7. Minimise long-term maintenance cost
With all other things being equal, look at maintenance cost, especially in ongoing developer effort.
This is the reason people go for software as a service and cloud infrastructure. Only considering this after the previous principles is important, because we need to take into account everything that comes with the hosted service. Sometimes it is better to go with a simpler solution, even if it means maintaining it ourselves.
8. Prefer open source software
Lean towards open source software with good community support over commercial software with paid support.
This is somewhat counter-intuitive, but it has everything to do with complexity and choice again. It’s better to see into the 3rd party software we use, because it lets us self-serve in solving issues. Community support and documentation for popular tools is typically better than a vendor one, simply because there are more people investing effort into it. Lastly, there’s already enough pressure on our choices, adding contractual obligations on top is the last thing we need, and picking a technology because “we already have a contract with the vendor” is probably top of the list of bad motivations.
You probably noticed a lot of these overlap and say the same thing in different ways. The main motivation behind all of them is the understanding that making the wrong choice is inevitable.
We’re making a choice for the future. A future we don’t know, typically affected by an environment we can’t predict. Even when product requirements are clear as day and a roadmap stretches out for two years, there is no guarantee that it will actually stay that way. Management changes, market changes, our users change.

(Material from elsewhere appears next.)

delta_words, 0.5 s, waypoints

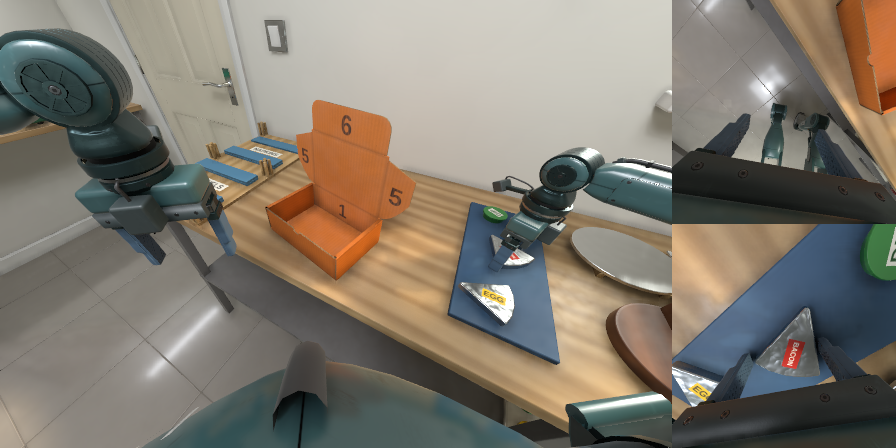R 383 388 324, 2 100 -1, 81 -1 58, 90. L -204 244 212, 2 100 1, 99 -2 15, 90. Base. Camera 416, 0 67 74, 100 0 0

The motivation behind all of this is acceptance of the fact we’re wrong. It’s so much more likely that our understanding of the situation is incorrect, that the basis of all decisions should be the assumption that we are wrong. What’s worse, we don’t know how exactly we are wrong and we will learn that at a later date, at which point we will need to adapt.
Assuming our understanding increases as time passes, the underlying motivations are:
- Not making a choice is better than making one
- Making a choice later is better than making one now
- A conscious choice is better than an implicit one you’re sleepwalking into
I think this is the same motivation that is behind the Lean and Agile schools of thought - optimising for course correction, not perfect planning.